Nucor was in a great position for future success because the industry was fragmented and
there were many small competitors. Unfortunately for Nucor though, the U.S. government
continually gave subsidies to these smaller mills, which allowed them to simply “limp along
and weaken the industry.”

In the early twenty-first century, the U.S. steel industry, overall, was in trouble.

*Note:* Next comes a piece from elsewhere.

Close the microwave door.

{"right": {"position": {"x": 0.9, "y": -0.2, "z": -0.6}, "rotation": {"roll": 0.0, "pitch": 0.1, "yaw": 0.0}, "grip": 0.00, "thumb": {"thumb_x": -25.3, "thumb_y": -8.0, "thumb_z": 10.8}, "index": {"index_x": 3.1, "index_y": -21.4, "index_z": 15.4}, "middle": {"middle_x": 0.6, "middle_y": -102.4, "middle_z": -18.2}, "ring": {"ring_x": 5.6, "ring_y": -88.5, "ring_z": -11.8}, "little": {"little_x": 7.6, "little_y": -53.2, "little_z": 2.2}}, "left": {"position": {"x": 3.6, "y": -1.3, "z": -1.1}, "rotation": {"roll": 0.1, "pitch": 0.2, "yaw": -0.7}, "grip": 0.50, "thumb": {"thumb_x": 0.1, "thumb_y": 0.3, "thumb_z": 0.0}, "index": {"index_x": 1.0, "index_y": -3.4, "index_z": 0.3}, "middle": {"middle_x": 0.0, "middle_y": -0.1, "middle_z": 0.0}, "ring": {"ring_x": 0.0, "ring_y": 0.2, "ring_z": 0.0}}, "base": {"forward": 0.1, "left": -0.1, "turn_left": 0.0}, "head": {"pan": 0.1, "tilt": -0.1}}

According to
The Economist, Nucor was the only U.S. steel company that was “indisputably healthy.”
Because of an increasing amount of cheap imports, rising energy prices, and decreasing
demand, over a dozen U.S. producers were now operating under Chapter 11 bankruptcy-law
(this protection allowed bankrupt companies to sell steel cheaper than non-Chapter 11
companies).

In order to help protect domestic producers from cheap imports, President Bush imposed
“antidumping tariffs” in March 2002. By the end of the year, domestic steel prices had risen
40 percent, but international hostility was increasing. In November 2003 the WTO ruled
against the tariffs and Bush was forced to withdraw. For these and other reasons Nucor
struggled in 2002 and 2003, but did remain profitable in all quarters.

During this time period, international steel producers were also becoming increasingly
consolidated. Much of the domestic scrap steel was now being exported to these international
conglomerates making it difficult for Nucor to find affordable raw materials. By 2004 Nucor
was facing an increasingly uncertain environment. There was much new technology being
developed that would decrease the need for scrap steel and other raw materials, but it was not
yet well enough developed that Nucor could starting using it.

In order to remain competitive Nucor must continue to acquire new steel mills in order to
keep up with foreign conglomerates. Nucor needs also to strengthen its relationships with
producers / miners of raw materials by becoming key stakeholders or setting up strategic
alliances with these companies. Finally, Nucor should begin investing more in research and
development rather than just copying the technology of other producers. As the industry
becomes more consolidated it is going to become more difficult to copy other producer’s
technology. Plus Nucor should invest in R & D simply to try to stay ahead of the competition.